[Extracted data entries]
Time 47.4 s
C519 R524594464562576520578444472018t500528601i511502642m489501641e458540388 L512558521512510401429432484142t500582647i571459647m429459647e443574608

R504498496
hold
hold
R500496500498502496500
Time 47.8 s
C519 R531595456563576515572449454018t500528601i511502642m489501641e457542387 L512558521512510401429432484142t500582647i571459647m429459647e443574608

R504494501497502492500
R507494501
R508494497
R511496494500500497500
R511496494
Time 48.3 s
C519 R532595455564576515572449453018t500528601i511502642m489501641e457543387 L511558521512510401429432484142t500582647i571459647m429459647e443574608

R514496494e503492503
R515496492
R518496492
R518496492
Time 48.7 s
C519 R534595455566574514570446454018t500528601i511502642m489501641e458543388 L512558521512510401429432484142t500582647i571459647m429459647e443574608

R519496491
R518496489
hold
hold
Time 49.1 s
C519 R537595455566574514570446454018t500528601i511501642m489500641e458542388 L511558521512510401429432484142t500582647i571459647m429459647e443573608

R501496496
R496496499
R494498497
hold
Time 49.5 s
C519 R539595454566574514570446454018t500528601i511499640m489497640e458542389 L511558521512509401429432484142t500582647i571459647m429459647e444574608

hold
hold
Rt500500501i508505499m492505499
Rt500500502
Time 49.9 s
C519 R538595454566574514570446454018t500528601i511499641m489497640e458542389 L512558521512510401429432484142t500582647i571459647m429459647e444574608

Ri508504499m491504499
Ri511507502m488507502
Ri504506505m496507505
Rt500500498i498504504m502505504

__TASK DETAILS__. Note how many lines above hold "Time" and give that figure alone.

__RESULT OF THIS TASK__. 7